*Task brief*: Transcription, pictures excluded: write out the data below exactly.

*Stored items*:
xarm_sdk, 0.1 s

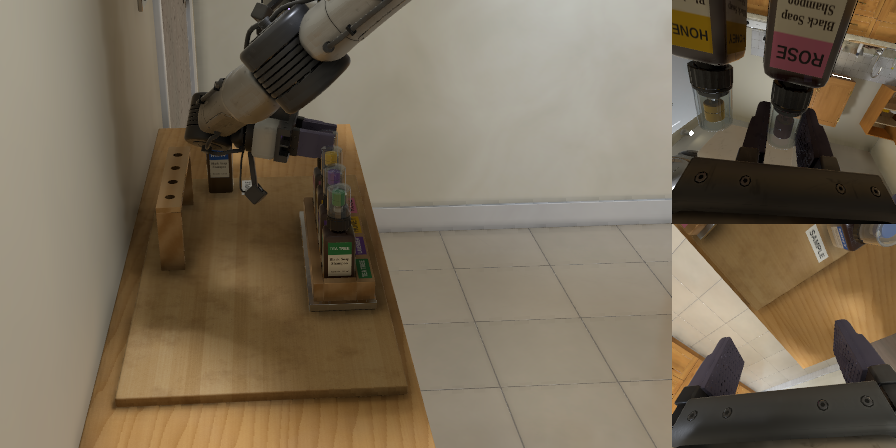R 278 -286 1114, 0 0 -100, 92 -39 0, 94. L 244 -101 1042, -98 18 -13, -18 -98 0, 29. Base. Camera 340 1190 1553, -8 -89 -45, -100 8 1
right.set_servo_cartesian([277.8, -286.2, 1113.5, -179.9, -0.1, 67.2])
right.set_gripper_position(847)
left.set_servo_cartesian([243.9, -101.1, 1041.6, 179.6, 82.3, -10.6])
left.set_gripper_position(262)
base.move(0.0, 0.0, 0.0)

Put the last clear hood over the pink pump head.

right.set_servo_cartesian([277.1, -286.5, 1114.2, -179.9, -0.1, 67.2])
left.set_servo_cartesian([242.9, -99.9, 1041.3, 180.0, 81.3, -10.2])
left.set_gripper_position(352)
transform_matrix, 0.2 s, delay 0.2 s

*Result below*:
xarm_sdk, 0.1 s

R 278 -286 1114, 0 0 -100, 92 -39 0, 94. L 244 -101 1042, -98 18 -13, -18 -98 0, 29. Base. Camera 340 1190 1553, -8 -89 -45, -100 8 1
right.set_servo_cartesian([277.8, -286.2, 1113.5, -179.9, -0.1, 67.2])
right.set_gripper_position(847)
left.set_servo_cartesian([243.9, -101.1, 1041.6, 179.6, 82.3, -10.6])
left.set_gripper_position(262)
base.move(0.0, 0.0, 0.0)

Put the last clear hood over the pink pump head.

right.set_servo_cartesian([277.1, -286.5, 1114.2, -179.9, -0.1, 67.2])
left.set_servo_cartesian([242.9, -99.9, 1041.3, 180.0, 81.3, -10.2])
left.set_gripper_position(352)
transform_matrix, 0.2 s, delay 0.2 s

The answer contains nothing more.